C’est ainsi qu’Ansarallah est devenu un groupe de Houthis chiites combattant les Saoudiens et des mandataires locaux « sunnites ». Le contexte a été jeté aux chiens, comme les différences vastes et complexes entre les musulmans du Yémen – soufis de divers ordres, zaydites (les Houthis, l’épine dorsale du mouvement Ansarallah, sont des zaydites), ismaéliens et sunnites shafii – et le monde islamique au sens large.
Le Yémen adopte la BRI
Toute l’histoire du Yémen, une fois de plus, est essentiellement un chapitre tragique de l’Empire qui tente de piller les richesses du tiers monde et du Sud.
La Maison des Saoud a joué le rôle de vassaux en quête de récompenses. Ils en ont besoin, car la Maison des Saoud se trouve dans une situation financière désespérée qui inclut le subventionnement de l’économie américaine via des méga-contrats et l’achat de la dette américaine.
La ligne de fond : la Maison des Saoud ne survivra pas si elle ne domine pas le Yémen. L’avenir de MBS dépend entièrement de la victoire de sa guerre, notamment pour payer ses factures d’armes occidentales et d’assistance technique déjà utilisées. Il n’existe pas de chiffres définitifs, mais selon une source de renseignement occidentale proche de la Maison des Saoud, cette facture s’élevait à au moins 500 milliards de dollars en 2017.
La dure réalité mise en évidence par l’alliance entre Ansarallah et les principales tribus est que le Yémen refuse de céder sa richesse nationale pour subventionner le besoin désespéré de l’Empire en liquidités, en garanties pour de nouvelles injections de liquidités, et sa soif de matières premières. La dure réalité n’a absolument rien à voir avec le récit impérial du Yémen comme étant une « tradition tribale pré-moderne », peu encline au changement, donc susceptible de violence et embourbée dans une « guerre civile » sans fin.
Et cela nous amène à l’angle séduisant du « un autre monde est possible » lorsque la résistance yéménite extirpe finalement la nation de l’emprise de la coalition néolibérale/wahhabite faucon et émiettée.

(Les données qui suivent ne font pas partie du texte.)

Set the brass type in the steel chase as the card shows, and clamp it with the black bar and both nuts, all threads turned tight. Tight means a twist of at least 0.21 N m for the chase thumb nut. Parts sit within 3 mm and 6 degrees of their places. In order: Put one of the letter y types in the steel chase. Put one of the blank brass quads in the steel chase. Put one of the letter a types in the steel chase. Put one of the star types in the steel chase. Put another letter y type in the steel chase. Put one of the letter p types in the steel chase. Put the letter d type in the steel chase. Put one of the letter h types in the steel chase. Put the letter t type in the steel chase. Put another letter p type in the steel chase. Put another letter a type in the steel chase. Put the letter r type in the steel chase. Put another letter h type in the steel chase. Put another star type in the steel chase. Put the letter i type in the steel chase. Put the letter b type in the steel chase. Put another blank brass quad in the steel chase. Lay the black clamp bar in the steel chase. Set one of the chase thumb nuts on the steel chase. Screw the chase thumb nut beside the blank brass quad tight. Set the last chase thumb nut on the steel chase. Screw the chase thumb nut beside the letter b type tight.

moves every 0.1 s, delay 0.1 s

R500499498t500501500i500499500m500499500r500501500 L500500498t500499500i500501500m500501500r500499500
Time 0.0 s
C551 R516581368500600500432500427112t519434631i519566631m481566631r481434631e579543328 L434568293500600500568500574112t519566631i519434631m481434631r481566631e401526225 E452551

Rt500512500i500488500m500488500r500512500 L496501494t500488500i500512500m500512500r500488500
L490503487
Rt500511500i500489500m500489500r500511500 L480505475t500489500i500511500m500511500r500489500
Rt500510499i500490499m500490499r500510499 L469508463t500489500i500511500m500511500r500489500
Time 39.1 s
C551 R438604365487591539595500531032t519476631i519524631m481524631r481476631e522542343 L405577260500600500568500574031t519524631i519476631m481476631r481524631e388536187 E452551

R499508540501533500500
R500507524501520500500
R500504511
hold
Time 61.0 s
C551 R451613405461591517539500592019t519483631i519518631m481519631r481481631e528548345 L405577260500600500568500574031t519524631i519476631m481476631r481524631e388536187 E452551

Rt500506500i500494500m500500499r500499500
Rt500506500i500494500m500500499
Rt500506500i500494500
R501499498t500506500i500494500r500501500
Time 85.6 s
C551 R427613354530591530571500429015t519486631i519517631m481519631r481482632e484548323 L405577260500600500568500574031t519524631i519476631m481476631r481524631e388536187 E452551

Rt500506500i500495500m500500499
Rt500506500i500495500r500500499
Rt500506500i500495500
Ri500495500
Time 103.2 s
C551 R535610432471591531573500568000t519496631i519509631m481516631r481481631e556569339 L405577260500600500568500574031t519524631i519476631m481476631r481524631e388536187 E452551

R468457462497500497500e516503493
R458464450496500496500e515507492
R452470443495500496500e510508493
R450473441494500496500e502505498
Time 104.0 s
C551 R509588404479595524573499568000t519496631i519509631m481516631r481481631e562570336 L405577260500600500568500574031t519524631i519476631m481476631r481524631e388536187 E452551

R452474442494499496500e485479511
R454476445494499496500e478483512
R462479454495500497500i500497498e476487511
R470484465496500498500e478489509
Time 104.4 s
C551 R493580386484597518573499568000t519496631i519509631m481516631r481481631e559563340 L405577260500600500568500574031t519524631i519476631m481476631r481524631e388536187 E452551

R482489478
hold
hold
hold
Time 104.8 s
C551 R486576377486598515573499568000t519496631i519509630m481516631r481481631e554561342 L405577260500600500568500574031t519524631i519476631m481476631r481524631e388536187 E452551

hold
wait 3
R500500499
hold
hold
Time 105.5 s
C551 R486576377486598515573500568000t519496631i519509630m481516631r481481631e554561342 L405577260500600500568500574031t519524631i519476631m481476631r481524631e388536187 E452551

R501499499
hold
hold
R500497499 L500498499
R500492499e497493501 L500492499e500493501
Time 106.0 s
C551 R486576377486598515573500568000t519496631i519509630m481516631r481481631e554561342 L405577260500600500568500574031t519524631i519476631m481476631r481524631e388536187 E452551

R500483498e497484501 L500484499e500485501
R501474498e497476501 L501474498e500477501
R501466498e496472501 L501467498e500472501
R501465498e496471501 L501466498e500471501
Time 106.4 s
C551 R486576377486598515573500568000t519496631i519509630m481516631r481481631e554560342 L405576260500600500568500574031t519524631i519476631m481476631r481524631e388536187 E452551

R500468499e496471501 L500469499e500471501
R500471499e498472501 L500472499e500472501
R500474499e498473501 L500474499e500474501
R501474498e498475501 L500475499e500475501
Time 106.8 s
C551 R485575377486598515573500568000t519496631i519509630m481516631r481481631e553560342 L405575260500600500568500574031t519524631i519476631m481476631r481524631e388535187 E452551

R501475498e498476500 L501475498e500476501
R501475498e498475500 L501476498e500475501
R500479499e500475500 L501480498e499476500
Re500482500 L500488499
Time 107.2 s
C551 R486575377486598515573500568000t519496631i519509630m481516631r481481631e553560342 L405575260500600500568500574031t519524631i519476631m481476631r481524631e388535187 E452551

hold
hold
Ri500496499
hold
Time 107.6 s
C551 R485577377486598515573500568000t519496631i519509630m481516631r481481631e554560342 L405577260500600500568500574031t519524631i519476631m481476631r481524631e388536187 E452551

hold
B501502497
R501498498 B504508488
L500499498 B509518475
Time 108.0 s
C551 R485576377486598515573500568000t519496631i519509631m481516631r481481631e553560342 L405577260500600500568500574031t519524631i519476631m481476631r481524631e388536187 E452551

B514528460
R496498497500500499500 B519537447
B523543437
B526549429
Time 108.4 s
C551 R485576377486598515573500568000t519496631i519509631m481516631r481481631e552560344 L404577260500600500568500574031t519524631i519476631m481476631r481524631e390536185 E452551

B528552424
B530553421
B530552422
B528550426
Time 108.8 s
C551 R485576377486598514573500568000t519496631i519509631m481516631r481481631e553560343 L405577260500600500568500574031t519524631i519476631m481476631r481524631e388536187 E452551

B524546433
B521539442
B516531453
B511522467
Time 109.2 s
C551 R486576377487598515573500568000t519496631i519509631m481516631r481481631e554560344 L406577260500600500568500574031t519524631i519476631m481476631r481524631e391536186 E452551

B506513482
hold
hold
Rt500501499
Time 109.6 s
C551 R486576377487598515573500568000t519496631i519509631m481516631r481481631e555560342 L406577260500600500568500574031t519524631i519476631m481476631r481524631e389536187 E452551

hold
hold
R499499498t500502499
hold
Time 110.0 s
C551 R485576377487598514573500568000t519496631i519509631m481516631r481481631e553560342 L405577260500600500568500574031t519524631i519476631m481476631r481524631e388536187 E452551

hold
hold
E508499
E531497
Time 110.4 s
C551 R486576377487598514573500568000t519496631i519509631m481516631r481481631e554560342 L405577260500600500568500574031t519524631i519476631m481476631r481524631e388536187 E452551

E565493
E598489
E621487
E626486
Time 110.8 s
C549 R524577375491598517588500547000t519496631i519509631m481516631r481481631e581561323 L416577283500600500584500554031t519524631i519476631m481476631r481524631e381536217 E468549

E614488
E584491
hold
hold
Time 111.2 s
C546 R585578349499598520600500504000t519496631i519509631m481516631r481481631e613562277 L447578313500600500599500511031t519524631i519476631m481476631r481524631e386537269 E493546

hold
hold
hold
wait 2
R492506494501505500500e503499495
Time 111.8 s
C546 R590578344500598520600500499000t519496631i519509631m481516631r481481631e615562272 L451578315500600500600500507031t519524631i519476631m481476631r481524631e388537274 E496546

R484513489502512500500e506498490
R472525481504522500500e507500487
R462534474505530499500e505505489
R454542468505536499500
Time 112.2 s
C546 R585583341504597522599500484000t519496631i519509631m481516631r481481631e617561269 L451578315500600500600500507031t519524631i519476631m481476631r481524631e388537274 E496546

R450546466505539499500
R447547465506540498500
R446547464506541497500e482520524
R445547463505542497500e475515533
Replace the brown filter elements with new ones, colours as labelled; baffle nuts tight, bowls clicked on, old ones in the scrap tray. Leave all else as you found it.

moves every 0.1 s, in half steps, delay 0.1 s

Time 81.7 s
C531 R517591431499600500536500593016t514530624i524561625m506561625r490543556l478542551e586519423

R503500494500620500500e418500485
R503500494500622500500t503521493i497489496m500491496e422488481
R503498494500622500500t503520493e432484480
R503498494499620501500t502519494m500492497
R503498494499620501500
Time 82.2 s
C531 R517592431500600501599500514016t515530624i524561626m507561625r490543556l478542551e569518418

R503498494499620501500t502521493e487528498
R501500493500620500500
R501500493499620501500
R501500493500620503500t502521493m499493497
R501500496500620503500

Comme le savent très bien les Chinois, le Yémen est riche non seulement en réserves de pétrole et de gaz encore inexplorées, mais aussi en or, argent, zinc, cuivre et nickel.
Pékin sait également tout ce qu’il y a à savoir sur l’ultra-stratégique Bab al Mandab, entre la côte sud-ouest du Yémen et la Corne de l’Afrique. En outre, le Yémen dispose d’une série de ports de l’océan Indien et de la mer Rouge situés à des endroits stratégiques sur la route de la Méditerranée, comme Hodeidah.
Ces voies navigables font pratiquement retentir l’Initiative Ceinture et Route (BRI) et surtout la Route de la Soie maritime – les ports yéménites venant compléter la seule base navale chinoise à l’étranger à Djibouti, où des routes et des voies ferrées relient l’Éthiopie.
L’alliance Ansarallah-tribus pourrait même, à moyen ou long terme, exercer un contrôle total sur l’accès au canal de Suez.
Un scénario très possible est que le Yémen rejoigne le « collier de perles » – les ports reliés par la BRI à travers l’océan Indien. Bien entendu, les partisans de l’agenda « Indo-Pacifique » s’y opposeront fortement. C’est là que la connexion iranienne entre en jeu.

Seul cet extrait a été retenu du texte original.